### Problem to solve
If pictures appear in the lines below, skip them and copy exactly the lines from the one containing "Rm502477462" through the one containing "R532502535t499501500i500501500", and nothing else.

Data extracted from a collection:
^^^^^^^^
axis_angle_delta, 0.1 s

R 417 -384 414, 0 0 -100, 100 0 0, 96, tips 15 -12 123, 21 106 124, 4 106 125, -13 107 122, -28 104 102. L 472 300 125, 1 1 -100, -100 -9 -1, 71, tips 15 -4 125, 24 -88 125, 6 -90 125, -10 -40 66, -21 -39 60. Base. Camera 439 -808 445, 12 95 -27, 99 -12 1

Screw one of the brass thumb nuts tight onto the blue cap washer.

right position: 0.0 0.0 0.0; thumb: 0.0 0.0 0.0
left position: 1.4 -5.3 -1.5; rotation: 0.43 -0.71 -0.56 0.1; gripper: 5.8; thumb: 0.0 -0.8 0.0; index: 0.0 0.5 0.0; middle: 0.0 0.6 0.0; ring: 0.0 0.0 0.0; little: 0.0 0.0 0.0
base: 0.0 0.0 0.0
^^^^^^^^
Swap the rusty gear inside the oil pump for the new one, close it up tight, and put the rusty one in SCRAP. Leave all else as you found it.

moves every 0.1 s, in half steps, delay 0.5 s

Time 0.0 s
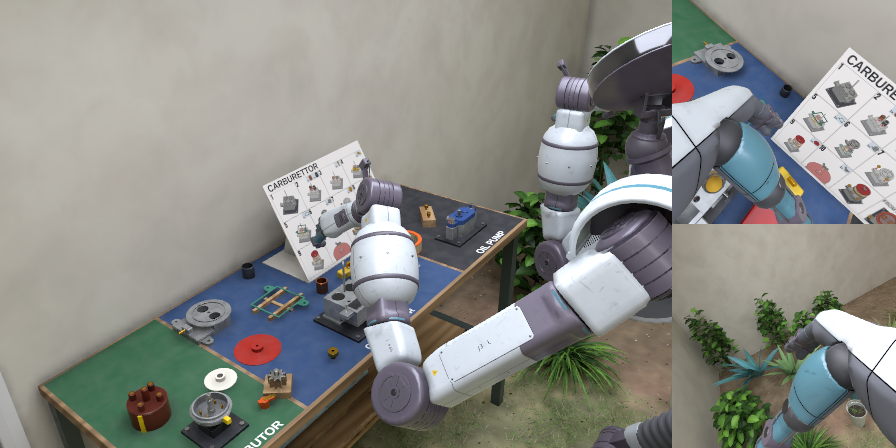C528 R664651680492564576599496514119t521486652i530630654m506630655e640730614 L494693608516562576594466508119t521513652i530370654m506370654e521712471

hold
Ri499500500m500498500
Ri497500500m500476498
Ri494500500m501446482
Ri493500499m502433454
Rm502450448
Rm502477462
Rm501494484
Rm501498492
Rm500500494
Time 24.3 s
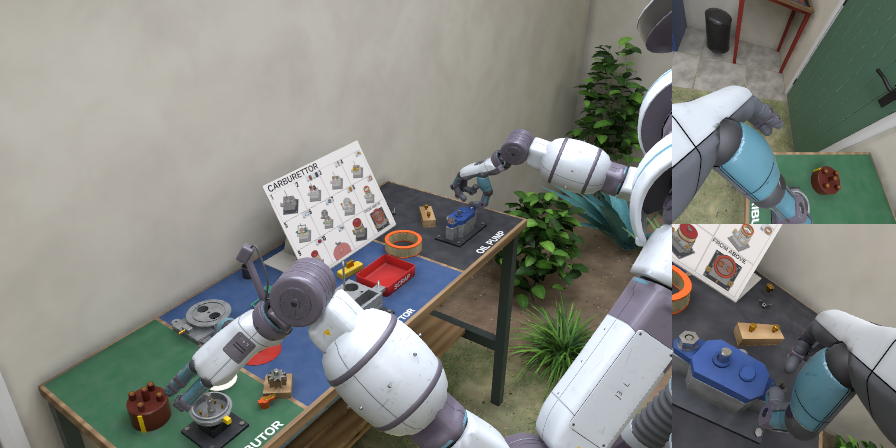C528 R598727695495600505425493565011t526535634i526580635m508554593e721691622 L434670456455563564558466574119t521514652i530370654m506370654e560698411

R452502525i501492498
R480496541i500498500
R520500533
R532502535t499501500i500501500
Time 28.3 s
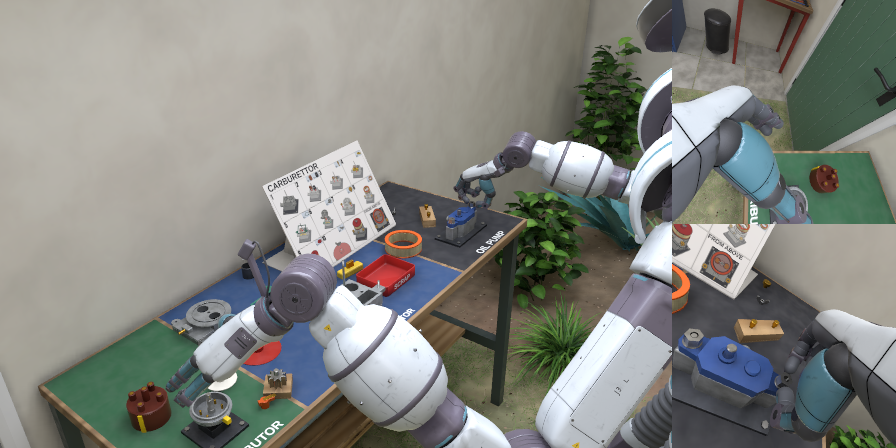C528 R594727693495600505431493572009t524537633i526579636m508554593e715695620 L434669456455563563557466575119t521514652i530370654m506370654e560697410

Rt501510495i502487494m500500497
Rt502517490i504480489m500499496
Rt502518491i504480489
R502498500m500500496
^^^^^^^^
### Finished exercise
Rm502477462
Rm501494484
Rm501498492
Rm500500494
Time 24.3 s
C528 R598727695495600505425493565011t526535634i526580635m508554593e721691622 L434670456455563564558466574119t521514652i530370654m506370654e560698411

R452502525i501492498
R480496541i500498500
R520500533
R532502535t499501500i500501500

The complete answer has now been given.